3. 解释不同轨迹的形成原因，分析各个算法的优缺点

SGD（随机梯度下降）
- 优点：简单易实现，计算速度快。
- 缺点：容易陷入局部最优点，收敛速度慢。
- 轨迹形成原因：在每次迭代中，根据当前位置的梯度值进行更新，由于更新步长一致，会形成zigzag型的轨迹。
Momentum（动量法）
- 优点：加入动量项可以在更新时考虑之前的速度方向，有助于加速收敛。
- 缺点：可能在平坦区域出现震荡。
- 轨迹形成原因：动量项使得在相同梯度下，速度会增加，导致在平坦区域产生较大的步长，在凸起区域则减小步长。
Nesterov Accelerated Gradient（NAG，Nesterov加速梯度法）
- 优点：在Momentum的基础上进行了改进，能够更准确地估计下一步位置的梯度。

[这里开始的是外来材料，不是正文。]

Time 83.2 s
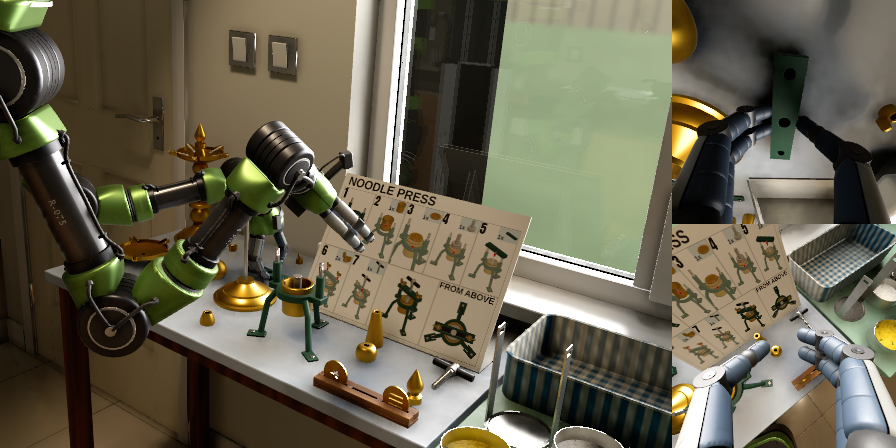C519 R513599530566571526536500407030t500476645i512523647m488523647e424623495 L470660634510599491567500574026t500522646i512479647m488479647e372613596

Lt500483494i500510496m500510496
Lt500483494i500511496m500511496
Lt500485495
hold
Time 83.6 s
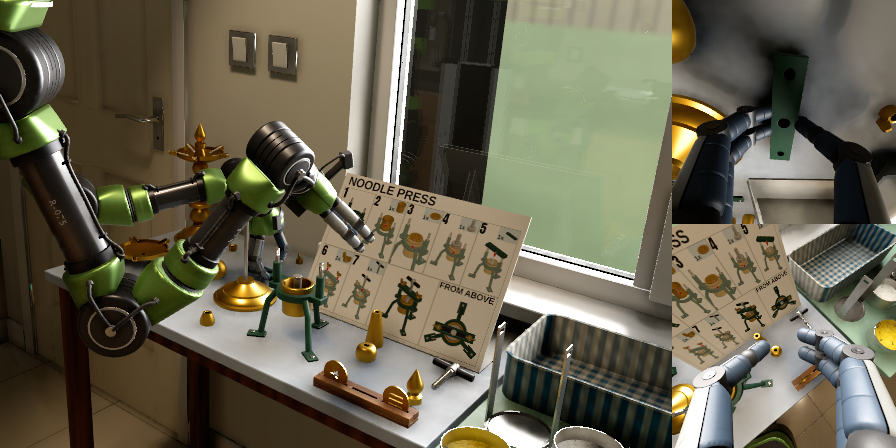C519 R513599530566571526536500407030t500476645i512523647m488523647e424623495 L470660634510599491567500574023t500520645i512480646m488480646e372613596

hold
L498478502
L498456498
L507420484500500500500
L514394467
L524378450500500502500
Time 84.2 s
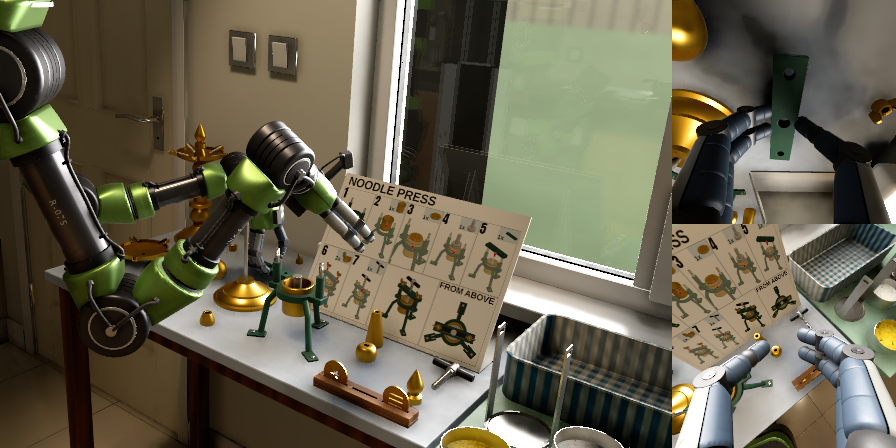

- 缺点：对于某些问题可能不如Momentum表现好。
- 轨迹形成原因：NAG首先根据之前的速度提前计算下一步的位置，然后根据该位置的梯度进行更新，以减少过冲。
AdaGrad（自适应梯度算法）
- 优点：能够自动调整学习率，对于稀疏数据有较好的效果。
- 缺点：学习率会随着迭代次数增加而逐渐变小，可能导致早期收敛过快。
- 轨迹形成原因：AdaGrad通过累加历史梯度平方的方式调整学习率，对于经常出现的梯度较大的特征，学习率会逐渐减小，从而形成较小的步长。
RMSprop
- 优点：改进了AdaGrad中学习率逐渐减小的问题，引入了衰减率来控制历史梯度平方的影响。
- 缺点：可能在某些问题上表现不如其他算法。
- 轨迹形成原因：RMSprop通过衰减历史梯度平方来控制学习率的调整，从而避免了AdaGrad中学习率过小的问题。
Adam（自适应矩估计算法）
- 优点：结合了动量法和RMSprop的优点，具有较好的收敛性能。
- 缺点：需要调整一些超参数。
- 轨迹形成原因：Adam使用了一阶矩估计和二阶矩估计来调整学习率，通过动态调整步长，使得在不同地方具有适应性。